Егор снова зло прохрипел и плотно стиснул зубы. Он отвернулся и стал смотреть на Каманина, вид которого, в отличие от вида изможденных ребятишек, которым он ничем не мог помочь, внушал уверенность в собственных силах. Егор знал, кого будет просить в госпитале об особом отношении к герою-товарищу, он обязательно найдет изувеченного ранением и потому оставленного служить в медицинском подразделении батальонного комиссара, которого тоже будет уговаривать о содействии. И тот не откажет. Он фронтовик. Он все поймет.
Машина въехала в большое селение, в котором Егор был совсем недавно. Вот и госпиталь, который он покинул после лечения, получив направление служить в разведке. Его встретили, как и три недели назад, посты красноармейцев, позиции зенитчиков с наблюдателями, непрерывно смотрящими в бинокли, длинные и петляющие линии траншей с ответвлениями для входов в блиндажи. Кое-где кипела строительная работа – солдаты-саперы обрабатывали бревна и доски. Дымила полевая кухня. Пророкотал проехавший навстречу мотоциклист в кожаном реглане и в больших очках, которые делали его похожим на причудливую рыбу. Наконец показался купол старой церкви, послужившей Егору верным ориентиром.
Машина остановилась, Егор спрыгнул на землю и, вцепившись в обшивку кузова, вместе с шофером стал откидывать борт с той стороны, где лежал раненый Каманин. Из ближайшей избы, в которую еще в феврале вносили только что прибывшего в госпиталь красноармейца Щукина, выбежали санитары с носилками и две медсестры. Старшина, приехавший вместе с Егором, шустро принялся помогать. Не найдя себе места возле них, парень, пересилив себя, помог своему недругу Миронову покинуть кузов машины и передал его медицинской сестре.
Глазами Егор проводил носилки с Каманиным. Как только дверь за ними закрылась, он бегом направился в маленький деревенский домик, где размещалось рабочее место комиссара госпиталя. На пороге его встретил часовой из числа раненых, лечение которых подходило к концу и которых начинали постепенно привлекать к караульной службе и несложным работам по хозяйству.
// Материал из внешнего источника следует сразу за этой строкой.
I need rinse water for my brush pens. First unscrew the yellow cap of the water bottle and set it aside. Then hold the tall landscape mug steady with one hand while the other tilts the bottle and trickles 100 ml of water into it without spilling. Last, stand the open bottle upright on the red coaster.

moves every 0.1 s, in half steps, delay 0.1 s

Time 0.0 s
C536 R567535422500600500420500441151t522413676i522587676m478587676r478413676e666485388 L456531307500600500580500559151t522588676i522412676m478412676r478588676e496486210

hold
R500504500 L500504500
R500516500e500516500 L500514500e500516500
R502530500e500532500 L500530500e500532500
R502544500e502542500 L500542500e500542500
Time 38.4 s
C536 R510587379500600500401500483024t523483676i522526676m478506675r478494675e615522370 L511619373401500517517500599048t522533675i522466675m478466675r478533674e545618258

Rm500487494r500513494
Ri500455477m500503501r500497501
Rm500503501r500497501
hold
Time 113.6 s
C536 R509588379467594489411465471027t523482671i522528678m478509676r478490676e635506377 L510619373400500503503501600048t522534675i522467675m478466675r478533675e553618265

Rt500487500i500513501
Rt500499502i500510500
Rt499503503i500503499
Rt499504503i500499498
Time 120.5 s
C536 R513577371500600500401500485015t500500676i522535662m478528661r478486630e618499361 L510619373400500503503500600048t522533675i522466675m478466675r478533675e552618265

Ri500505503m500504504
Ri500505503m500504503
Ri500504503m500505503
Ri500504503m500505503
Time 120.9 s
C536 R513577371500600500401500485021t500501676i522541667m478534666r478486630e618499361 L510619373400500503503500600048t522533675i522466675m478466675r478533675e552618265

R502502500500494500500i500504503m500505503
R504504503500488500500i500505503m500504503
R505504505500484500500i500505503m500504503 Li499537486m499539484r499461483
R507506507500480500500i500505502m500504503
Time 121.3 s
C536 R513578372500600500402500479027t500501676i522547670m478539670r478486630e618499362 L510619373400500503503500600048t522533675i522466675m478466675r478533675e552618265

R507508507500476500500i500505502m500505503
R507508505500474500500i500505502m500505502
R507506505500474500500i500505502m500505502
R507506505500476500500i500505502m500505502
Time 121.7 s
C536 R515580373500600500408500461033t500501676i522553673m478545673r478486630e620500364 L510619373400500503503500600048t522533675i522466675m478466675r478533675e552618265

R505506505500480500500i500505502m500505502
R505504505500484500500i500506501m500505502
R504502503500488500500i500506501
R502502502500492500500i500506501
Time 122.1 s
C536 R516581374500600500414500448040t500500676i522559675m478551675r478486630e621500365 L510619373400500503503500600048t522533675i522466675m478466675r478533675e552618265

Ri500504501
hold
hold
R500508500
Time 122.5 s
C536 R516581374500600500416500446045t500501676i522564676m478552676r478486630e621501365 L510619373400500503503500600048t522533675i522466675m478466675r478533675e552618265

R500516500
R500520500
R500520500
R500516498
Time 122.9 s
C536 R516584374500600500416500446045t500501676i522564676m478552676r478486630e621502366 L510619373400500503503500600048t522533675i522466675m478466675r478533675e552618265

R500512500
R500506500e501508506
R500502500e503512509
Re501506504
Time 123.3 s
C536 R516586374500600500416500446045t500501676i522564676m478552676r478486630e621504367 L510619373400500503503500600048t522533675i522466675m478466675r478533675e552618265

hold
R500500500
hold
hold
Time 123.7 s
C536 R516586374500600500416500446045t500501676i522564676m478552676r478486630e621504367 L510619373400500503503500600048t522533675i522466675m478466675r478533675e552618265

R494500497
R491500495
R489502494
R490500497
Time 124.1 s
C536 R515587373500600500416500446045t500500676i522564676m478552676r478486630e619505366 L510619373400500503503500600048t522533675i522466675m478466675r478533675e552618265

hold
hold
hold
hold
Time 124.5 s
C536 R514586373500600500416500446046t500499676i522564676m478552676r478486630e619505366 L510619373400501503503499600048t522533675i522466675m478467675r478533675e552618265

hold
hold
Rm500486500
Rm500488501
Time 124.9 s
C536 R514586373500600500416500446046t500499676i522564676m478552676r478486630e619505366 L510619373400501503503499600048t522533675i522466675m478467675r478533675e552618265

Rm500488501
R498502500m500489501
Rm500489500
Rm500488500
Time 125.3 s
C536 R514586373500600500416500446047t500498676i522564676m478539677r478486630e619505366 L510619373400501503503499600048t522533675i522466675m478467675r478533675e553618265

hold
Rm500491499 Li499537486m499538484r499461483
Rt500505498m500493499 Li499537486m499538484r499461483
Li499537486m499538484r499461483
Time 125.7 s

– Боец, мне к батальонному комиссару! – выкрикнул Егор, наткнувшись на солдата с винтовкой.
– Нет его, – растянуто ответил часовой, крепкий, плечистый молодой парень, возрастом не старше самого Щукина, – на станцию ушел еще утром. Там его ищи.
Разведчик ненадолго задумался.
– Про санитарный поезд говорил. Подать его вот-вот должны для эвакуации тяжелораненых, – закончил солдат.
Егор благодарно моргнул ему и обернулся на раздавшийся вдали звук паровозного гудка. Неожиданно ему на глаза попалась темноволосая девушка, та самая медицинская сестра по имени Катюша, которой он так и не оказал знаков внимания, пока был пациентом этого госпиталя. Она выходила из дома, неся в руках какую-то медицинскую утварь.
– Катя! – крикнул ей Егор. – Катюша! Подожди меня.
Он побежал к ней и, улыбаясь во весь рот, остановился напротив, одернув рукой пилотку на голове.
– Здравствуй! – уже тише сказал он, когда девушка оказалось прямо возле него.
– Ой, Егор! Ты как тут? Опять ранен? – радостно заулыбалась узнавшая его медицинская сестра и одарила парня тусклым блеском глаз, уставших от бессонницы.
– Нет, товарища привез. Он ранен. – Разведчик впервые смотрел на нее так, как она ожидала от него когда-то: пронзительно, глубоко, с радостью встречи.
Катюша, все еще ничего не понимая, молча стояла перед ним, немного шатаясь от недосыпа и изматывающей работы. Наконец она переборола себя и проговорила, заливаясь легким румянцем:
– Очень рада тебя видеть, Егор!
Немного придя в себя, она поправила свободной рукой выбившуюся прядь волос и окинула гостя внимательным взглядом.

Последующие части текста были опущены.